L'analisi della gara giocata dagli Azzurri.

Andiamo avanti. Ed è l’unica cosa che conta, aspettando con il fiato sospeso il vero spareggio per il Mondiale. Metà del lavoro è stato fatto bene. E metà partita anche, perché nel 2-0 sull’Irlanda del Nord ci sono due versioni da raccontare: la nazionale impastata nel gioco e impaurita nella testa del primo tempo; poi la squadra slanciata e risollevata del secondo.


LA RETROGUARDIA

Cautela nei commenti sui singoli. Eccoli. Donnarumma “senza voto”, come si diceva prima del fantacalcio: mai veramente impegnato e impreciso solo una volta con i piedi. Mancini con tanta foga e poca lucidità, grinta esagerata anche quando superflua. Bastoni irriconoscibile nel primo tempo: arruffone e litigioso, oltre che impallato da centrale. Poi ammonito nella ripresa e quindi giustamente sostituito da Gatti, bentornato in azzurro. Calafiori meglio rispetto ai compagni di reparto, anche se non raffinato nella partnership mancina con Dimarco.

LA MEDIANA

A centrocampo, sgasato sulla fascia destra, un Politano abbastanza opaco, cioè in versione campionato. La stessa versione di Barella, volenteroso ma senza inserimenti, anche perché imprigionato da una forma che gli manca ormai da mesi. Grande equivoco Locatelli da regista di rottura, in una partita in cui sarebbe servito un regista dal passaggio profondo o dal lancio coinvolgente per le punte. Tonali con tanta personalità e discreta creatività nel primo tempo, poi esuberante nella ripresa dal goal scaccia-paura in poi.

L'ATTACCO

In avanti potente, anzi prepotente Kean: spesso fuori misura, ma incute sempre paura agli avversari, di ogni livello.
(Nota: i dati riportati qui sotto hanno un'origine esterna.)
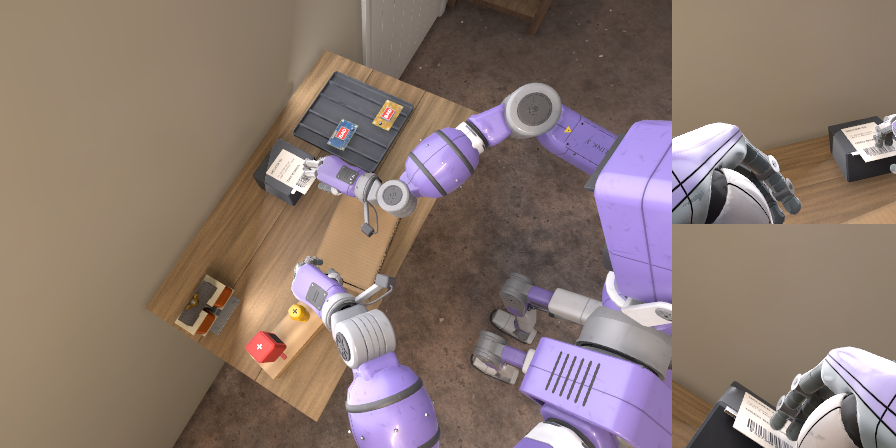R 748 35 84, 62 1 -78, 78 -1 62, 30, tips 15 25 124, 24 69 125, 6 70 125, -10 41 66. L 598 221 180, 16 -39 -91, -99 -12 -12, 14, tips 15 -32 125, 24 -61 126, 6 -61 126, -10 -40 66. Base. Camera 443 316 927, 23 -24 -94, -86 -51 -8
E nel secondo tempo è trascinante anche prima del goal, di pura tecnica. Latitante invece Retegui, per nulla in fiducia nelle iniziative personali, poco assistito a centro area e decisamente imbolsito nella condizione atletica, come evidenziato senza pietà nell’occasione sprecata a inizio secondo tempo. Molto meglio Pio Esposito, subentrato dopo un’ora di sofferenza per l’italo-argentino.

FORZA E FIDUCIA

Alla fine spazio anche per il debuttante Palestra al posto di Politano (peraltro cresciuto nella ripresa) e il quasi debuttante Pisilli, premiato per l’eccellente stagione nella Roma. E andiamo avanti. Con più forza e fiducia verso il vero spareggio per andare al Mondiale.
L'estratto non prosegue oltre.